3) I’m interested in conducting interviews with any Mormons and Muslims who have been involved with Mormon-Muslim relations and feel they can add insight to the topic. I am looking for comparative commentary (such as a Muslim who has interacted with various religious groups and can comment comparatively on their interaction with Muslims and similar situations with Mormons.) This isn’t only if it was positive, as I’m looking to identify the polemics of such interaction on which to base my recommendations for improvement as well.

4) Lastly, I’m looking for anyone in Las Vegas who would be interested in participating in an inter-religious dialogue “break-the-fast/ Iftar” October 7th, which is the Fast Sunday that coincides with the Muslim month of fasting Ramadan. Similar events have been held in Stake Centers, Universities and LDS Institute buildings, this one happens to be in the cultural hall of a mosque in Las Vegas. Because of this, I am particularly in need of people who have the talent of galvanizing people to action in the LDS community.

You may share experiences in the comments below or contact Rachel directly. Her phone number is 702-883-1974 and her e-mail is RLS33 AT Georgetown DOT edu.


  1. This may be helpful or not but when I was at BYU (1998-2002), I belonged to a student organization club called, “Arabesque” which was essentially a group of students (and friends of students) from Middle Eastern and African countries. I know at that time there was a room in the student union (The Wilk) set aside for Muslim students to use for prayer and religious activities during the day. You might try talking to Muslim students at BYU.

  2. One of the highlights of my mission was breaking the fast and teaching a discussion in a Mosque durring Ramadan.

    Our stake center is right next to a Mosque. I know there is dialogue, but I don’t know to what extent.

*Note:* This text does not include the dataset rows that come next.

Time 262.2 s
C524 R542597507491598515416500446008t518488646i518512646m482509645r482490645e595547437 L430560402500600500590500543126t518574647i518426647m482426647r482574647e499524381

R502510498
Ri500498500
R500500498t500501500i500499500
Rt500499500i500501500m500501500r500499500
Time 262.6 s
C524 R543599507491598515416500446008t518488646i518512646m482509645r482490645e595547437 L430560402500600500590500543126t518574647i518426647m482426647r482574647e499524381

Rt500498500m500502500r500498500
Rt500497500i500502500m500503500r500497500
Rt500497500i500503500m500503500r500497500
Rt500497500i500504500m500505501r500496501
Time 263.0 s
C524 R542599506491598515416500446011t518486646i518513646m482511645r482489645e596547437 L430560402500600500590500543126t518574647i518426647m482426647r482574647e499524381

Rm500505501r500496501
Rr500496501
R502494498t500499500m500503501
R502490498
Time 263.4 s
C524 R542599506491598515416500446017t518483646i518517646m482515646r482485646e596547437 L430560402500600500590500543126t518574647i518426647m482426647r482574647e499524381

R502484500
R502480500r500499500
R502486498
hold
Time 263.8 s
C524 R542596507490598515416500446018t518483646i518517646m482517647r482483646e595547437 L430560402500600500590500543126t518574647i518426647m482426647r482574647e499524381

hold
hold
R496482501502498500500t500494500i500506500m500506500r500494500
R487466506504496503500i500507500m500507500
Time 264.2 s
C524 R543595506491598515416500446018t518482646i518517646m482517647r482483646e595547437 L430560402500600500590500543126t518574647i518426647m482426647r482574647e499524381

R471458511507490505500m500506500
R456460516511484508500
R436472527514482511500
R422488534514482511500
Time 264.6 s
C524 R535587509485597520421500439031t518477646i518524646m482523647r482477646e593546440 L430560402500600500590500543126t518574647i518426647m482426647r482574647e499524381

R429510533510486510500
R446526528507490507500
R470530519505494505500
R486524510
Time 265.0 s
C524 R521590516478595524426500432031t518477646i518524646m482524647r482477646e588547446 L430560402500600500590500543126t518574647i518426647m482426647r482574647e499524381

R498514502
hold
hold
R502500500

  3. I would think that Bonner Ritchie would be the place to start. He wrote a great article in the Kennedy Dept. Publication a couple of years ago that would be a great start.

  4. Kevin Barney says:

    You could talk to Rob Davis, the Mormon police chief who observed the entire Ramadan fast to show solidarity with the 10-15,000 Muslims in his San Jose community. Here is one of many articles you could find.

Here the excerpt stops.